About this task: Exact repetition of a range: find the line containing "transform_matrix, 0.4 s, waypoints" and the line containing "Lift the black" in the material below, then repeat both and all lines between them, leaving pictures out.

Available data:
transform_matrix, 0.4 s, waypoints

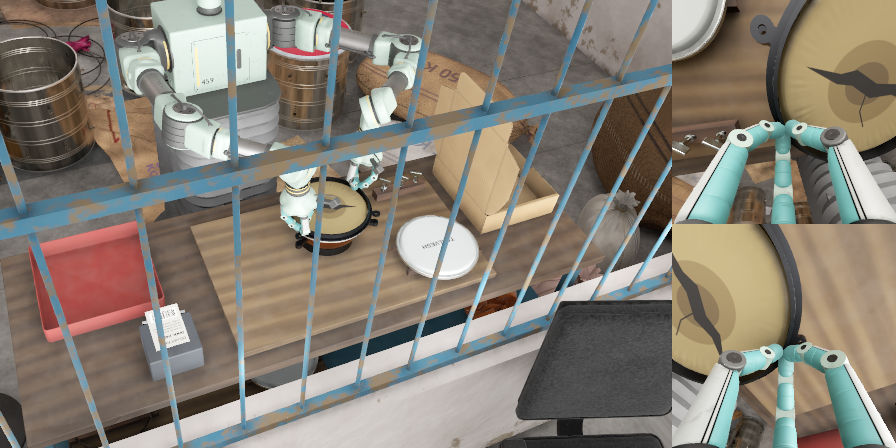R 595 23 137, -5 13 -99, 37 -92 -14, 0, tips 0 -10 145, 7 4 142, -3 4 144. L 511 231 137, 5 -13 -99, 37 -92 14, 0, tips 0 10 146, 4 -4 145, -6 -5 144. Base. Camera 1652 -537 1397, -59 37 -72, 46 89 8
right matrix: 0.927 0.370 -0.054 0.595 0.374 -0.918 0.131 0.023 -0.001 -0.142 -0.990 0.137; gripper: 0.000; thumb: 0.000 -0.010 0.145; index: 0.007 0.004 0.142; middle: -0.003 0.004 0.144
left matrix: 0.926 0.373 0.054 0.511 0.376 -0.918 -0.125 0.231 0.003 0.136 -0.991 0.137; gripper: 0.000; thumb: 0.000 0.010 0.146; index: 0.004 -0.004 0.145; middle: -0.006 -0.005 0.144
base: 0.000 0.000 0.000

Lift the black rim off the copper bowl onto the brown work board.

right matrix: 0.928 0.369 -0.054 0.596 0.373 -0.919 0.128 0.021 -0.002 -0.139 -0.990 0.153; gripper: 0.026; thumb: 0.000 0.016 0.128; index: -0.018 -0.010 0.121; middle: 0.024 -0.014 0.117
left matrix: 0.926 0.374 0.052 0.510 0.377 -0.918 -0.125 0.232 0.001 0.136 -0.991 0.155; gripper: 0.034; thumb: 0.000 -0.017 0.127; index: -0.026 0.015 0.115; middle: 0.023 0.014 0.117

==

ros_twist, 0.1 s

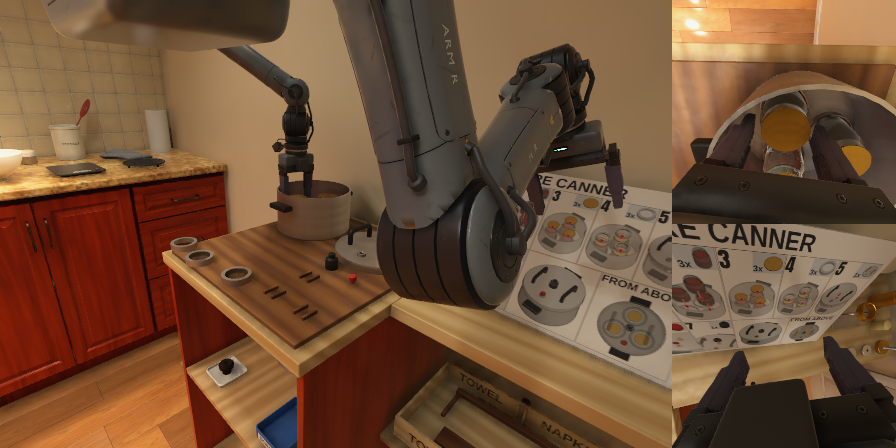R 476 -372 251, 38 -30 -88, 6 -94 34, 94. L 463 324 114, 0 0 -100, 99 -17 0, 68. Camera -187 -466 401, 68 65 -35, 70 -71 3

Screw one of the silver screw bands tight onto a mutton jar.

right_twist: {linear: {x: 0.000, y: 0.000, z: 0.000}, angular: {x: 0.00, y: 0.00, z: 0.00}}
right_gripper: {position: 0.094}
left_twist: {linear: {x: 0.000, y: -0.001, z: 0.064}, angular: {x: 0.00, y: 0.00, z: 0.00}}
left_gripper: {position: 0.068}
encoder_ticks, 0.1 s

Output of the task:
transform_matrix, 0.4 s, waypoints

R 595 23 137, -5 13 -99, 37 -92 -14, 0, tips 0 -10 145, 7 4 142, -3 4 144. L 511 231 137, 5 -13 -99, 37 -92 14, 0, tips 0 10 146, 4 -4 145, -6 -5 144. Base. Camera 1652 -537 1397, -59 37 -72, 46 89 8
right matrix: 0.927 0.370 -0.054 0.595 0.374 -0.918 0.131 0.023 -0.001 -0.142 -0.990 0.137; gripper: 0.000; thumb: 0.000 -0.010 0.145; index: 0.007 0.004 0.142; middle: -0.003 0.004 0.144
left matrix: 0.926 0.373 0.054 0.511 0.376 -0.918 -0.125 0.231 0.003 0.136 -0.991 0.137; gripper: 0.000; thumb: 0.000 0.010 0.146; index: 0.004 -0.004 0.145; middle: -0.006 -0.005 0.144
base: 0.000 0.000 0.000

Lift the black rim off the copper bowl onto the brown work board.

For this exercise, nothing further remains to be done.